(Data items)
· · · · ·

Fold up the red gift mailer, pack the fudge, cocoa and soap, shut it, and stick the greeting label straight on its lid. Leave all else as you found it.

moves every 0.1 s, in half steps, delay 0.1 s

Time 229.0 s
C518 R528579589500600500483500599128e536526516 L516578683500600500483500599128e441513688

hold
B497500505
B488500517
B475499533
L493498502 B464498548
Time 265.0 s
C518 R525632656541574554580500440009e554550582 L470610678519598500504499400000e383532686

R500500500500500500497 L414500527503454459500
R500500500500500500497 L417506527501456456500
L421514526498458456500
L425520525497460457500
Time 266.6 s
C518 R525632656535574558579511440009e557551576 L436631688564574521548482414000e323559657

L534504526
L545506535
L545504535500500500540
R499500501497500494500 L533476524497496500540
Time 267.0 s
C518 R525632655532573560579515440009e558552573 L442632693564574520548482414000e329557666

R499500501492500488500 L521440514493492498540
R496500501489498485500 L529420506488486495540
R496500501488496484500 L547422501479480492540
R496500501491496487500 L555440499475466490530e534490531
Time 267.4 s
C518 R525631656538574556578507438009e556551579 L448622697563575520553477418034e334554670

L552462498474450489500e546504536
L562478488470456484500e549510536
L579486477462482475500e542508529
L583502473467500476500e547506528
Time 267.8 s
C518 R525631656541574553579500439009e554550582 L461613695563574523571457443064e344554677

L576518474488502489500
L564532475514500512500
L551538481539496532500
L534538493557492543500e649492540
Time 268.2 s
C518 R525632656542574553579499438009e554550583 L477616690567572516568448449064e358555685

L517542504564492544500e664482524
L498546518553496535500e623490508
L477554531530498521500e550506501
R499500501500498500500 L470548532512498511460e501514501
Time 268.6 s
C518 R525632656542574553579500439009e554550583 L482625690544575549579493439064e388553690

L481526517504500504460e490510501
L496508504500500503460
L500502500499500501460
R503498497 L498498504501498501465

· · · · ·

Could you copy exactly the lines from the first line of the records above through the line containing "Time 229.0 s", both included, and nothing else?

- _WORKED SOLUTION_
Fold up the red gift mailer, pack the fudge, cocoa and soap, shut it, and stick the greeting label straight on its lid. Leave all else as you found it.

moves every 0.1 s, in half steps, delay 0.1 s

Time 229.0 s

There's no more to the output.